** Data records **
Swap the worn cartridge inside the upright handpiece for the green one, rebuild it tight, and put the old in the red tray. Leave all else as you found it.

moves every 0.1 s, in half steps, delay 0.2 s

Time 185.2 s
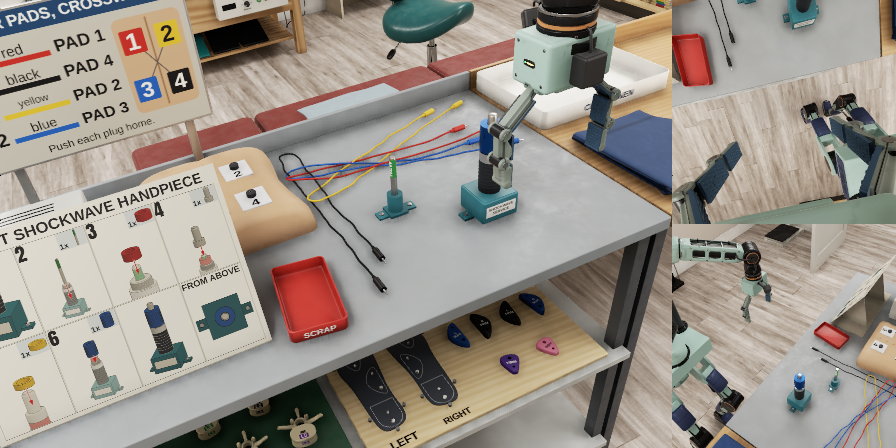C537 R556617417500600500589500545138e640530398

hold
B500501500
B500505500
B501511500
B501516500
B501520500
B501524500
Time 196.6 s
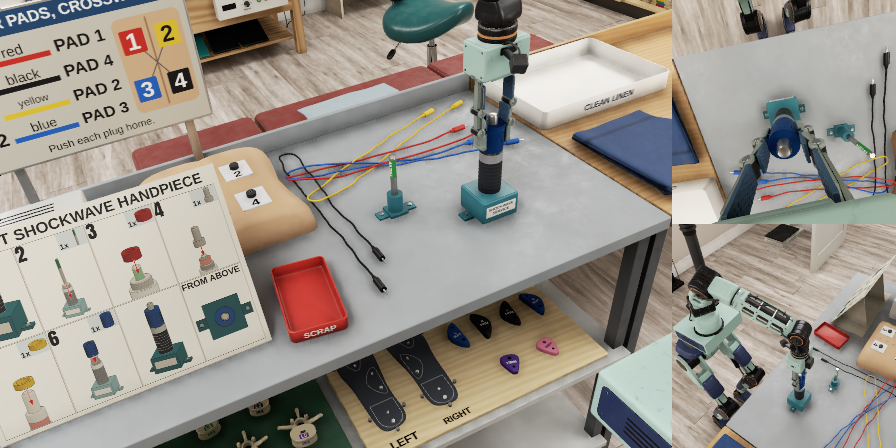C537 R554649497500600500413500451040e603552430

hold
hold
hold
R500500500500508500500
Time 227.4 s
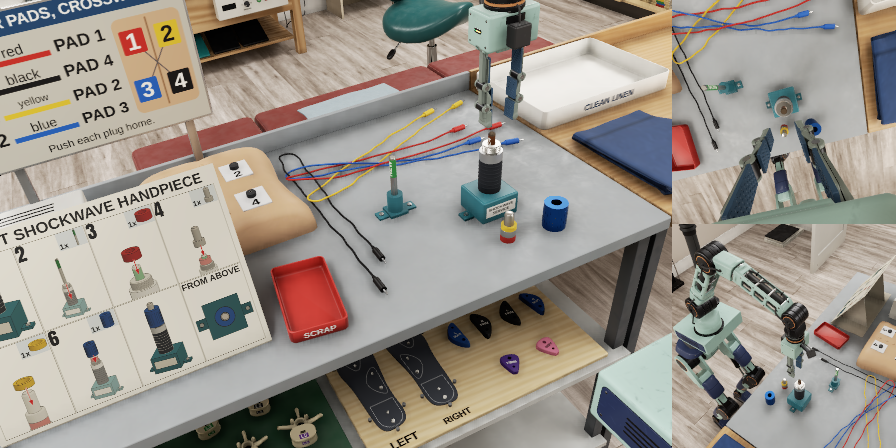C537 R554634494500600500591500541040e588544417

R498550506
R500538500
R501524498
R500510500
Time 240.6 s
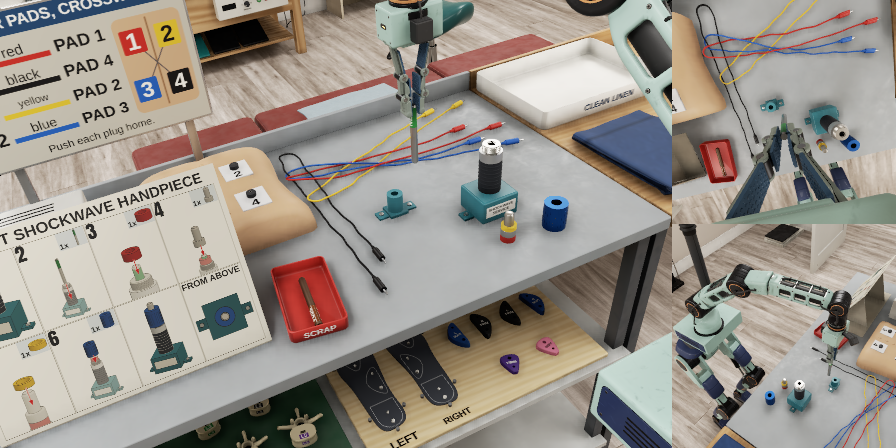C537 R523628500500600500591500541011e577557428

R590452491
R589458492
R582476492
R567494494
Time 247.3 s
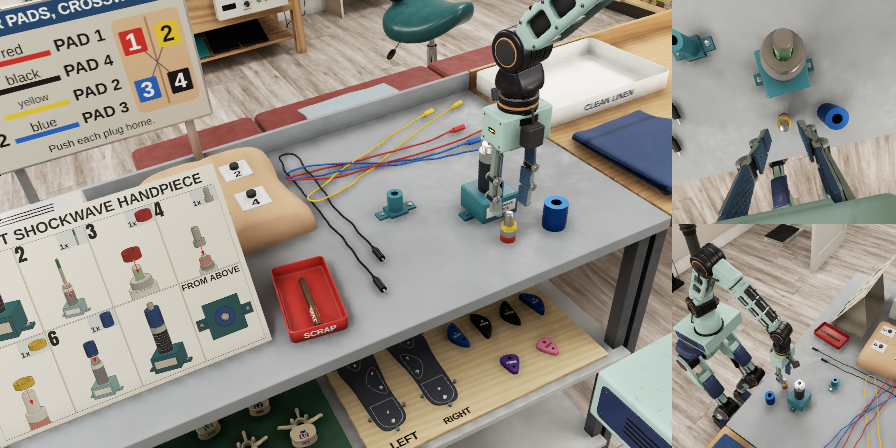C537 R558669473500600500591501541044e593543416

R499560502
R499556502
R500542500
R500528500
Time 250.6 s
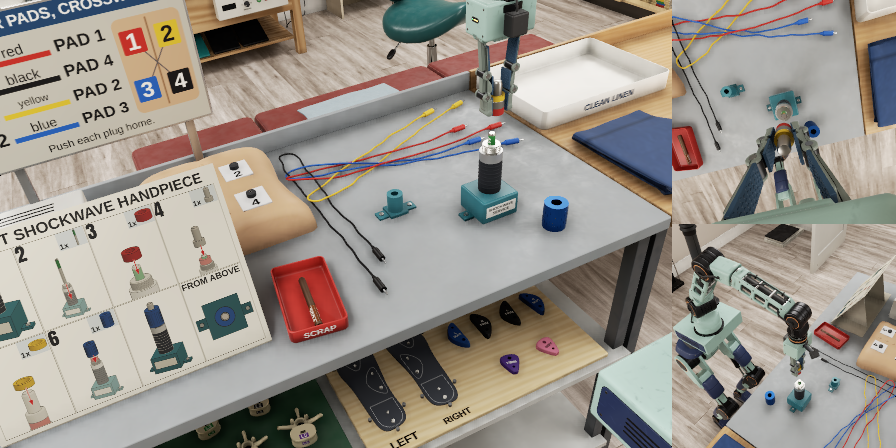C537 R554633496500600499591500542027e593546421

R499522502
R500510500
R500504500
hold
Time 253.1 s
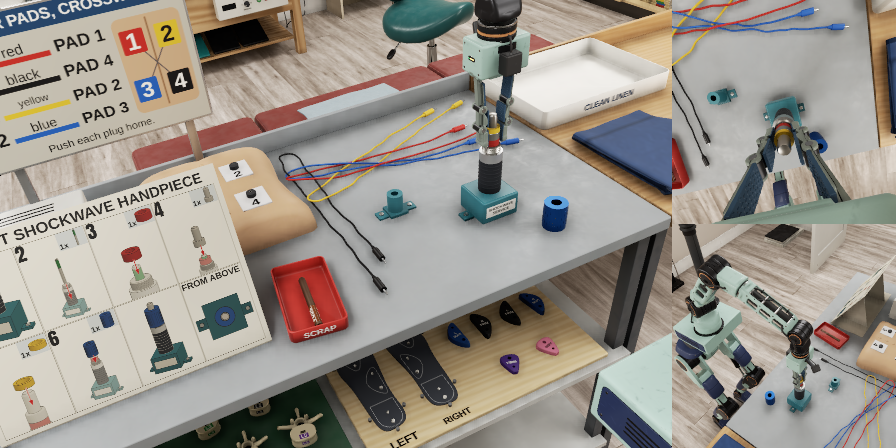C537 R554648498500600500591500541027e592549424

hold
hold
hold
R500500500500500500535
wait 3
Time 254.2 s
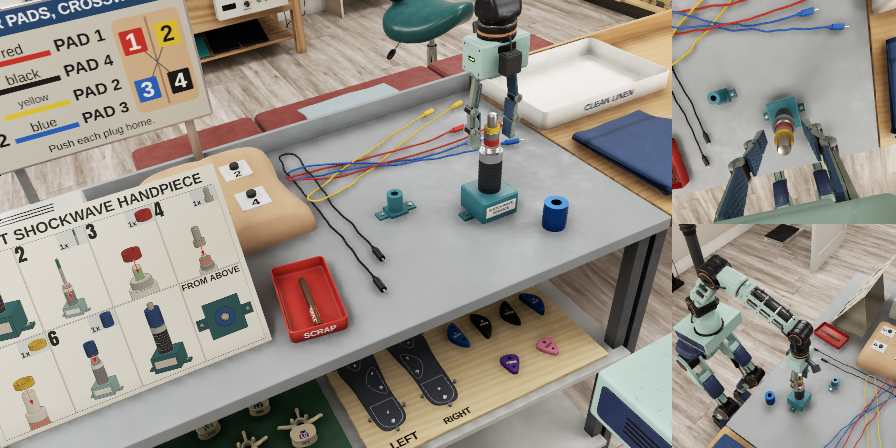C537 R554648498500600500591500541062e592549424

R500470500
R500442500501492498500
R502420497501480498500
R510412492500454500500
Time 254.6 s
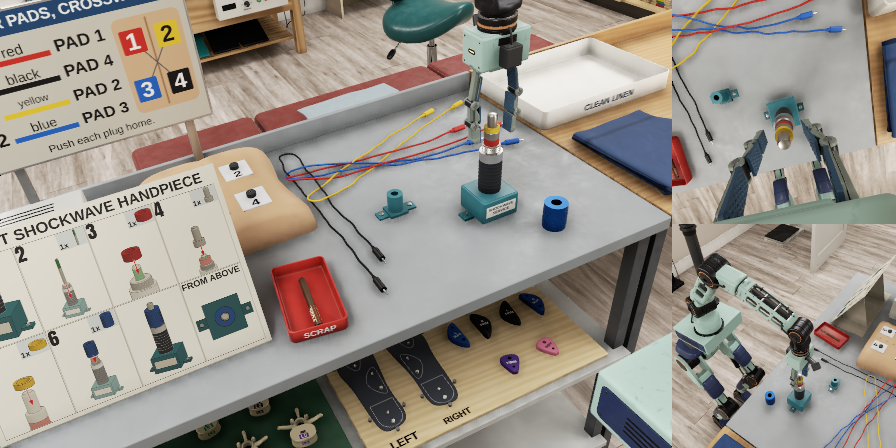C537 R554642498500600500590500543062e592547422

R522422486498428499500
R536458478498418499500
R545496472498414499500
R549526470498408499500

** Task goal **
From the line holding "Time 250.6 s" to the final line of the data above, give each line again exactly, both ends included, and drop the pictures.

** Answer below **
Time 250.6 s
C537 R554633496500600499591500542027e593546421

R499522502
R500510500
R500504500
hold
Time 253.1 s
C537 R554648498500600500591500541027e592549424

hold
hold
hold
R500500500500500500535
wait 3
Time 254.2 s
C537 R554648498500600500591500541062e592549424

R500470500
R500442500501492498500
R502420497501480498500
R510412492500454500500
Time 254.6 s
C537 R554642498500600500590500543062e592547422

R522422486498428499500
R536458478498418499500
R545496472498414499500
R549526470498408499500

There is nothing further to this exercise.